In April 2021, a planned £100 million innovation investment fund was announced. The fund is centred on job creation and business expansion in the region, in addition to attracting inward investment. The fund is in its early stages and may be partially funded (up to £45 million) from the City Deal.

In May 2021, funding for the next five years of the Cardiff Capital Region City Deal were approved following the conclusion of a gateway review, which occur every five years during the deal's operation.

==Economy==
The region is the economically significant to the Welsh economy, accounting for 50% of the total economic output of Wales, and 49% of its total employed workforce population, with a recorded 38,000 active businesses. CCR is a centre of various industries such as: advanced manufacturing, creative and digital industries, energy and energy supply, financial services, and life sciences.

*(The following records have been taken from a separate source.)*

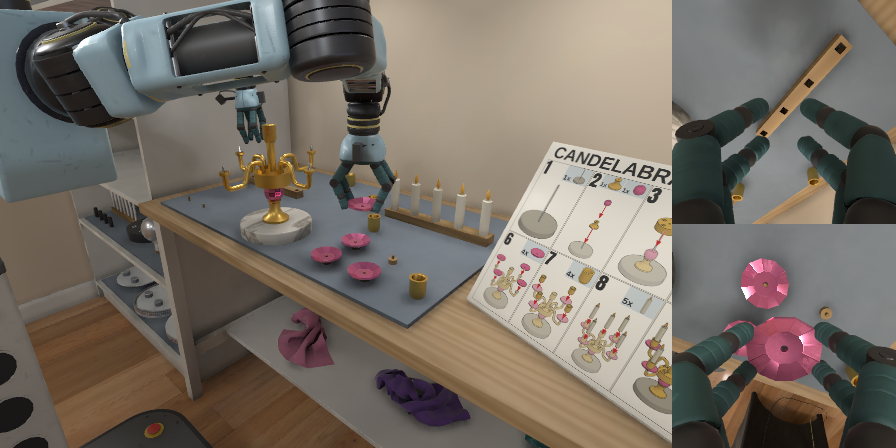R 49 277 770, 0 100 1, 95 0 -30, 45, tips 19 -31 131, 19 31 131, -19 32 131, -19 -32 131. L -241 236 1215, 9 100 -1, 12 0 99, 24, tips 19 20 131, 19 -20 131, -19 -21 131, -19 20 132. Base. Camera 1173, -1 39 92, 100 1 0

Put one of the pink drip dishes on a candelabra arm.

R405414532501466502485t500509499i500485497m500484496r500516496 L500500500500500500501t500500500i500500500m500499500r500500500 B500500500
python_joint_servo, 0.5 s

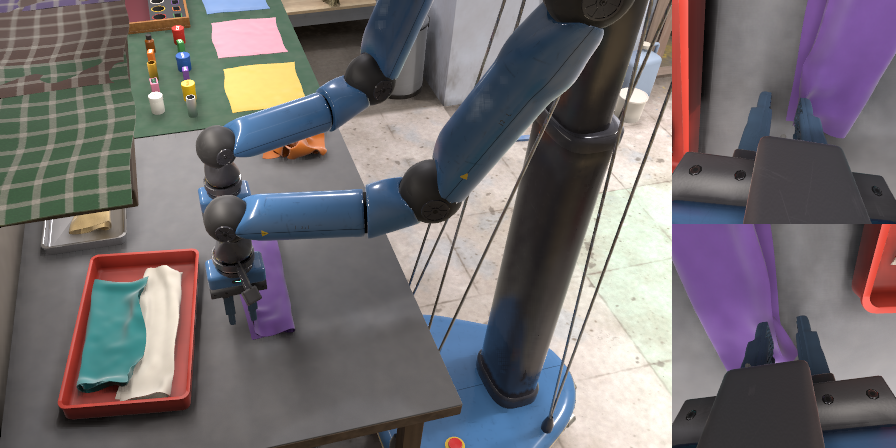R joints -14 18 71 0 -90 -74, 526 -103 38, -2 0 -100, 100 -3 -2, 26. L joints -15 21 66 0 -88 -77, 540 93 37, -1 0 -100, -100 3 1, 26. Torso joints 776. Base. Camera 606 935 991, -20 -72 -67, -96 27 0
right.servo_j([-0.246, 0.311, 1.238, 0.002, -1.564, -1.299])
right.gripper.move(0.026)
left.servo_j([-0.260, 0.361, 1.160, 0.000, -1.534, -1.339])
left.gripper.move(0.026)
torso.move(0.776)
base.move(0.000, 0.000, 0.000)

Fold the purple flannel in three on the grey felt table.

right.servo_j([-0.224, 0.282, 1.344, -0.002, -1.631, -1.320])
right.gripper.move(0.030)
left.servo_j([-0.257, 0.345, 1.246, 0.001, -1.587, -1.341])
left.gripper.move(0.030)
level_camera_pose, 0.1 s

In April 2021, a Cardiff University lead partnership initiative, Clwstwr, assessed the economic impact of the media sector in the region. It reported that the CCR is home to the third largest media sector in the United Kingdom, after London and Manchester, and ahead of other media hubs such as Brighton, Bristol, and Southampton. One in every eight jobs created today in the region is linked to the media sector, with the report stating that targeted funding and productivity incentives can potentially make the region a "global hub for media production". 1,318 firms were stated by the report to be present in the region, with BBC Cymru Wales taking a big share (47%) of the economic contributions from the sector.

==Governance==
The Capital Region is overseen by a regional cabinet, consisting of a councillor from each of the ten local authorities. It is currently headed by leader of Torfaen Council, Councillor Anthony Hunt. In April 2021, a South East Wales Corporate Joint Committee was formed to allow the ten local councils in the region to collaborate in areas relating to economic well-being, strategic planning and the development of regional transport policies.

==Education==
The region is home to three universities, Cardiff University, Cardiff Metropolitan University, and the University of South Wales as well as the Royal Welsh College of Music and Drama.

== Transport ==
The region contains one airport, Cardiff Airport.

=== Metro ===

The South Wales Metro (sometimes called the Cardiff Capital Region Metro) is an integrated public transport network centred in the region, with the aim of making the region better connected, through improved rail and bus services. The project involves new rolling stock, electrifying around 170 km of railways, building new stations, upgrading stations and the associated signalling, and upgrading the Core Valley Lines to Aberdare, Coryton, Merthyr Tydfil, Rhymney and Treherbert. Funding comes from a ring-fenced contribution of £734m from the CCR City Deal, with sources from the Welsh Government (£500m), UK Government (£125m) and European Regional Development Fund (£94m). The project is being managed by Transport for Wales and contracted companies.

== Tidal power ==
In October 2021, a commission of councils of the CRR, in collaboration with the Western Gateway (a regional group of councils in England and Wales), looked into plans for a barrage or lagoon across the Severn estuary for tidal power.